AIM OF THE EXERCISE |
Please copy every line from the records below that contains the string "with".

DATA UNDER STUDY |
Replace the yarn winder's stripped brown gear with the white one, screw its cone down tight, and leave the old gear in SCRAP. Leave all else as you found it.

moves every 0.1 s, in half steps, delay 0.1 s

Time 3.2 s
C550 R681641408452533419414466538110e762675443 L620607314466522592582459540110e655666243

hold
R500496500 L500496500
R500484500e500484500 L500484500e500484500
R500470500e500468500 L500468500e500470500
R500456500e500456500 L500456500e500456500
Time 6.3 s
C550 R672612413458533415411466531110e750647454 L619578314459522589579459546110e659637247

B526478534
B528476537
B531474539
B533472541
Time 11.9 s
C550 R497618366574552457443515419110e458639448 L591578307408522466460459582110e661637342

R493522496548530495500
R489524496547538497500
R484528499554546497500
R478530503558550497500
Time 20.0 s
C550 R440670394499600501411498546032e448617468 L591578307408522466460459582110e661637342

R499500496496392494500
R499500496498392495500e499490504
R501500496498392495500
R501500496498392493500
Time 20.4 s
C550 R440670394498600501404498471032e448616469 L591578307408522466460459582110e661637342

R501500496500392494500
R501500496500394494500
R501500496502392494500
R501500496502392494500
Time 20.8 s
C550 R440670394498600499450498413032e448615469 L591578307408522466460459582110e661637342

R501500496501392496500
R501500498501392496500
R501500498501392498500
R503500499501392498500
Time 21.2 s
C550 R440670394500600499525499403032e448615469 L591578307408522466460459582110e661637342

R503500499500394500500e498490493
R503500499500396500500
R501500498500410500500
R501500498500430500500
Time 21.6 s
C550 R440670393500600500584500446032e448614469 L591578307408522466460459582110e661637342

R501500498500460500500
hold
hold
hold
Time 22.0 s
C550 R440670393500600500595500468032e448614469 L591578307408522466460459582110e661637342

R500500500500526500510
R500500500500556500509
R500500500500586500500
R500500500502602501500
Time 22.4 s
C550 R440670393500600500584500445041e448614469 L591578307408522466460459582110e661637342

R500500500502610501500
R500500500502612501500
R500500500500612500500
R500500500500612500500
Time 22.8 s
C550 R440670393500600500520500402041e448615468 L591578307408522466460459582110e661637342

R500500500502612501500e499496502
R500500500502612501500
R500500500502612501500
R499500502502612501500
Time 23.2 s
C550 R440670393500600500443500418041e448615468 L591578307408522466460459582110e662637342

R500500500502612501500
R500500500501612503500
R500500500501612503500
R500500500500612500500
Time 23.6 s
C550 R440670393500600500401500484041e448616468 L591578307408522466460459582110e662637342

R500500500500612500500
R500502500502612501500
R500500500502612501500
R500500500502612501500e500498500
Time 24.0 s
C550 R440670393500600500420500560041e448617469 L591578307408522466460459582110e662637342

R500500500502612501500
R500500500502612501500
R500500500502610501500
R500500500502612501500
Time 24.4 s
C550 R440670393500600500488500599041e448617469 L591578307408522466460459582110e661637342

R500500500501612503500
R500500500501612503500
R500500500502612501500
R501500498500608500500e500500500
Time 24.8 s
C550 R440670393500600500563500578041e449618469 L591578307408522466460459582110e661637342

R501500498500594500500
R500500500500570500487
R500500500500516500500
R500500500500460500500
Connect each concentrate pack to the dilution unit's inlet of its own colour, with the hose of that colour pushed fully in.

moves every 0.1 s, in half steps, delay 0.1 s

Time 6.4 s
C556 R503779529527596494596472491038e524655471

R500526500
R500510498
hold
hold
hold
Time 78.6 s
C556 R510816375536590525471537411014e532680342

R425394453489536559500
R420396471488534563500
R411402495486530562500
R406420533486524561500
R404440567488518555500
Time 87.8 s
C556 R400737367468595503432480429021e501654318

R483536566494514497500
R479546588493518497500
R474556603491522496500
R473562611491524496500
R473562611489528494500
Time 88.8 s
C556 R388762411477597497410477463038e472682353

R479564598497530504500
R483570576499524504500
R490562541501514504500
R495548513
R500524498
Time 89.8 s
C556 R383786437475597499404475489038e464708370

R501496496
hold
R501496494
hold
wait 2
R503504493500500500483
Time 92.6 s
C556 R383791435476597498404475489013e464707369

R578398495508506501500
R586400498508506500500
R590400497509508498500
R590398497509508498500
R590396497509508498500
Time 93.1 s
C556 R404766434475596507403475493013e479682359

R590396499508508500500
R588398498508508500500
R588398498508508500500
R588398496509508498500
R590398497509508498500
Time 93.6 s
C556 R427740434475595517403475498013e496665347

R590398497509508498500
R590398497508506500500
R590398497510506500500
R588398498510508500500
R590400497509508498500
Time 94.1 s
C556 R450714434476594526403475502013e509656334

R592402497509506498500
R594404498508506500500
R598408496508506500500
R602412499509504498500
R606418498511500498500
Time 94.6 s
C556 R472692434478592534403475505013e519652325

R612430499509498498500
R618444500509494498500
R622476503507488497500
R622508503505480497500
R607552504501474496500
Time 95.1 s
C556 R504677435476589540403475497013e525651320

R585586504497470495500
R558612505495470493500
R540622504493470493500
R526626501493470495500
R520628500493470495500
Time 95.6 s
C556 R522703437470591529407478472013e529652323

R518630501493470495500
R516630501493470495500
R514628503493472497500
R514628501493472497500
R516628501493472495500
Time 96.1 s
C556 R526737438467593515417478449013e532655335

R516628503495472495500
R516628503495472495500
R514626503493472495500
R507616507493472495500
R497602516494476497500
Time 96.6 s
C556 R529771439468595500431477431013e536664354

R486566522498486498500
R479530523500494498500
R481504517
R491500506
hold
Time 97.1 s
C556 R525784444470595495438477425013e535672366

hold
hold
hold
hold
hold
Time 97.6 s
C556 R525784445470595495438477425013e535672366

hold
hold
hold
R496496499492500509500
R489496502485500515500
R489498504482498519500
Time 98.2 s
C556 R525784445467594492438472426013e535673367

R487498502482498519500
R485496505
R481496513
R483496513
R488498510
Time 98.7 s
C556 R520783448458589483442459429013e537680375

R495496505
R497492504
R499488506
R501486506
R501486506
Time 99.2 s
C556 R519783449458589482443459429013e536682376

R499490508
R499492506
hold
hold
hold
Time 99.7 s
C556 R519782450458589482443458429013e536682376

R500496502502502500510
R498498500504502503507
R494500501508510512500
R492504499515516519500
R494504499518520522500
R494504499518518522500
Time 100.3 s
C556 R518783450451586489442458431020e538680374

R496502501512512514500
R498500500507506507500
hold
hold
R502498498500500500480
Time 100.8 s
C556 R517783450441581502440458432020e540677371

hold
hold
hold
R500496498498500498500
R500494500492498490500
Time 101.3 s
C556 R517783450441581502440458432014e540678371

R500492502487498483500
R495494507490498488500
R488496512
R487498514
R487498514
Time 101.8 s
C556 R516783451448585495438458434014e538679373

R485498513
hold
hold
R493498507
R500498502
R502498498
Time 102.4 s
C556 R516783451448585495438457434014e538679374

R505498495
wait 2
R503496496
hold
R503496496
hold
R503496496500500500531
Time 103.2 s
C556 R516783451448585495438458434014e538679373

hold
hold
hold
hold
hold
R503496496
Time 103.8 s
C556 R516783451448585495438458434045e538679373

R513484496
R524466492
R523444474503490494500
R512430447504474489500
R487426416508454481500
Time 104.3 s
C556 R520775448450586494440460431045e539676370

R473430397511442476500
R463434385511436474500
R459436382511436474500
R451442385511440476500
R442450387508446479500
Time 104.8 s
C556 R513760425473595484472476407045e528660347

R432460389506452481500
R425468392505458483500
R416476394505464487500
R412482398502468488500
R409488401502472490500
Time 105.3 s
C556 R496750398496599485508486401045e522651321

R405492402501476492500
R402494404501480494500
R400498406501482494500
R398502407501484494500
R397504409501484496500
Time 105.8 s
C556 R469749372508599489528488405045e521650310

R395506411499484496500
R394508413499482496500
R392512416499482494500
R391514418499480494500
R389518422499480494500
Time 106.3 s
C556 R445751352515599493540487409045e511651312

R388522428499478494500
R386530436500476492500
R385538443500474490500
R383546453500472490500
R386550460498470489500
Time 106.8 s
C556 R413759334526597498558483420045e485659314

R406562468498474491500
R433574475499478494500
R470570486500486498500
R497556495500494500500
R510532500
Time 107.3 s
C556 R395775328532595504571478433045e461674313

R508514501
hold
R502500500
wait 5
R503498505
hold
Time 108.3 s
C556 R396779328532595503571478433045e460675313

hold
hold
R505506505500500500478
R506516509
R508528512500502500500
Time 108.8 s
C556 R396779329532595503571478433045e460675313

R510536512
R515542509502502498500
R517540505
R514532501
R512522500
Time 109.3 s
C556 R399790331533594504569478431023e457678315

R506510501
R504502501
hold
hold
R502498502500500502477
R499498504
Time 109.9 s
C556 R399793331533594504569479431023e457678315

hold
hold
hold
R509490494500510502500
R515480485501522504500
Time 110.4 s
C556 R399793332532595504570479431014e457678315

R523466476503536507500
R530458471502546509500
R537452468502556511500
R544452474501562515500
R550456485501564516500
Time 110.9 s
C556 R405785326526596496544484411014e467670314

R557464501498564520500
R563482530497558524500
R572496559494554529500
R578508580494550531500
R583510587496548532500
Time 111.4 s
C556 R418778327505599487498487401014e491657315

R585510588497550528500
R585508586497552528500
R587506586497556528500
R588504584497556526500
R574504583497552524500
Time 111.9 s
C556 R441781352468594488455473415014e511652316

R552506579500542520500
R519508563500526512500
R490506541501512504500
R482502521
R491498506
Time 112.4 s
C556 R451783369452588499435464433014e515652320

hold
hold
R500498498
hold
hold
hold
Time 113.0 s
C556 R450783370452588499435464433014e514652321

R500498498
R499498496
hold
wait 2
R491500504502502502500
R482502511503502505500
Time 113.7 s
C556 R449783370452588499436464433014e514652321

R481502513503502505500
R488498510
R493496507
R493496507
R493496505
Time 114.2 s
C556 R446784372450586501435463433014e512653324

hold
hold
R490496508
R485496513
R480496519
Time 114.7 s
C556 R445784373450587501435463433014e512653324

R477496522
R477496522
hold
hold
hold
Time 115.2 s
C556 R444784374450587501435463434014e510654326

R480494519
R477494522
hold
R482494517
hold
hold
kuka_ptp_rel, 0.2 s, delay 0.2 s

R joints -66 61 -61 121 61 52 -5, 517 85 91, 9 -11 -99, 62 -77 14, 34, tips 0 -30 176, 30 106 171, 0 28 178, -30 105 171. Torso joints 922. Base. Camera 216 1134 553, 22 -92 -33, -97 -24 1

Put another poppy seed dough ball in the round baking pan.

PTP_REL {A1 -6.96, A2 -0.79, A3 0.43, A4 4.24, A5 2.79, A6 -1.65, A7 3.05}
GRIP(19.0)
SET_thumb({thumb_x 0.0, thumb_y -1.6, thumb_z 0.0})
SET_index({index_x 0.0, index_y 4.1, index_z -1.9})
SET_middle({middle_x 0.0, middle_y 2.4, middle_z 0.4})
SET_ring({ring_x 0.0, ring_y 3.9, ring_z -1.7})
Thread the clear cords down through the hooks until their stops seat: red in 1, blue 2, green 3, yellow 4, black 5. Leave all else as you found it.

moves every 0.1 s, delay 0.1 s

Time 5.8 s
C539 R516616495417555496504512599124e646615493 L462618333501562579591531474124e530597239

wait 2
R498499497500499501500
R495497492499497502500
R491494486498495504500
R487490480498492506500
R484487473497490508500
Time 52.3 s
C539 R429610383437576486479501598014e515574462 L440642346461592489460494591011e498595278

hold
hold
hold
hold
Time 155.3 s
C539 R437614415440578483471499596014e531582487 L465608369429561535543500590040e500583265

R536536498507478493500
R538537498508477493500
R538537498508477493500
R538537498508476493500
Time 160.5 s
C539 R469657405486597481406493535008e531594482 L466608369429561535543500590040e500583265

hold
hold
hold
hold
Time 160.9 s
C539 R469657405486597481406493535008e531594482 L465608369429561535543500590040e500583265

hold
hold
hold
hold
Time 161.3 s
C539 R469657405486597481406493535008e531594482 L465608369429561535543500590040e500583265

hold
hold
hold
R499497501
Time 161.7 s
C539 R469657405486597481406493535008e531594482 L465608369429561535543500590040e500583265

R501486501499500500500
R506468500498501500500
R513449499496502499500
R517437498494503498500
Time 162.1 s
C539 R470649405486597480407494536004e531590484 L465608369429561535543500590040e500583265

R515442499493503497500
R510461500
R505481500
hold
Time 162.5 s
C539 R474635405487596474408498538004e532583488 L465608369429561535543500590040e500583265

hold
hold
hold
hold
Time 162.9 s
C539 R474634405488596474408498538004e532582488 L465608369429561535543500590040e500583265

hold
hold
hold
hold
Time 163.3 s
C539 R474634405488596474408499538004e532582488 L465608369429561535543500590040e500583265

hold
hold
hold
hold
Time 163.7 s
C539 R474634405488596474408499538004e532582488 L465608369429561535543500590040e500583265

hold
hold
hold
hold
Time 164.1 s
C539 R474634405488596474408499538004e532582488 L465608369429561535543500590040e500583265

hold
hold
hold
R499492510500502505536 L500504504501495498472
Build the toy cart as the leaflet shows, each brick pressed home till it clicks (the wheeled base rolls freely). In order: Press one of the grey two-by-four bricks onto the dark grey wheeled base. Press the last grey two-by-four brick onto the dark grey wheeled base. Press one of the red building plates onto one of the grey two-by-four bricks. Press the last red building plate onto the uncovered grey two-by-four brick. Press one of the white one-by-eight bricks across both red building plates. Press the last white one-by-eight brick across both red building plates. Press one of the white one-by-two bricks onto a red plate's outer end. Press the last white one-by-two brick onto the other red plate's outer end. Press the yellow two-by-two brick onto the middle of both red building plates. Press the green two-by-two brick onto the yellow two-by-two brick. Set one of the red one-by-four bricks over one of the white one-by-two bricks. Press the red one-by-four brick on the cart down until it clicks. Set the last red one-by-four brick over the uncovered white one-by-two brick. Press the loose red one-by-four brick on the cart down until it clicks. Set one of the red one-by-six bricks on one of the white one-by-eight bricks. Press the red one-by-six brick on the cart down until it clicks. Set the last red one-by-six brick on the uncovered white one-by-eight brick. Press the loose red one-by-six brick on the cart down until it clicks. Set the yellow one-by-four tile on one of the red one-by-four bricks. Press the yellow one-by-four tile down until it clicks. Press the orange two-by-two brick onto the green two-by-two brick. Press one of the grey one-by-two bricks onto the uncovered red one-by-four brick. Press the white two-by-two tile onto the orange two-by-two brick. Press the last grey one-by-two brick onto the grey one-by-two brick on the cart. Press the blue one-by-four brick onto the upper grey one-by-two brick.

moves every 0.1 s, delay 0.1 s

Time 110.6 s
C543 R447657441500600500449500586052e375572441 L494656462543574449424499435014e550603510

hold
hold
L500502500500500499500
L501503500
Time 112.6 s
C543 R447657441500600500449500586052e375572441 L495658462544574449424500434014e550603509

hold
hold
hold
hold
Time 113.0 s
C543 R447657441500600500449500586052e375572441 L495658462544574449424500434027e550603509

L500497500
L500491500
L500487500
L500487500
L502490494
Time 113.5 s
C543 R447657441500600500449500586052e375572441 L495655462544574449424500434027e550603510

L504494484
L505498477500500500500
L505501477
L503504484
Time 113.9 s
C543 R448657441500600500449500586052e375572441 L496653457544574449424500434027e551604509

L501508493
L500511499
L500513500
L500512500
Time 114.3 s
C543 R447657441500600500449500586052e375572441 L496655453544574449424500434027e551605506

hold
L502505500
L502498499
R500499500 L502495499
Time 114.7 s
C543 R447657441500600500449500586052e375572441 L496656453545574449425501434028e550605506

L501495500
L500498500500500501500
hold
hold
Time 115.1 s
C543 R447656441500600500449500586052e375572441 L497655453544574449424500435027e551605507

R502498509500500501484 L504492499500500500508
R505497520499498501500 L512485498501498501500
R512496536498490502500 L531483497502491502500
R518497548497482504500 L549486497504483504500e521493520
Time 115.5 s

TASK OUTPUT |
Replace the yarn winder's stripped brown gear with the white one, screw its cone down tight, and leave the old gear in SCRAP. Leave all else as you found it.
Connect each concentrate pack to the dilution unit's inlet of its own colour, with the hose of that colour pushed fully in.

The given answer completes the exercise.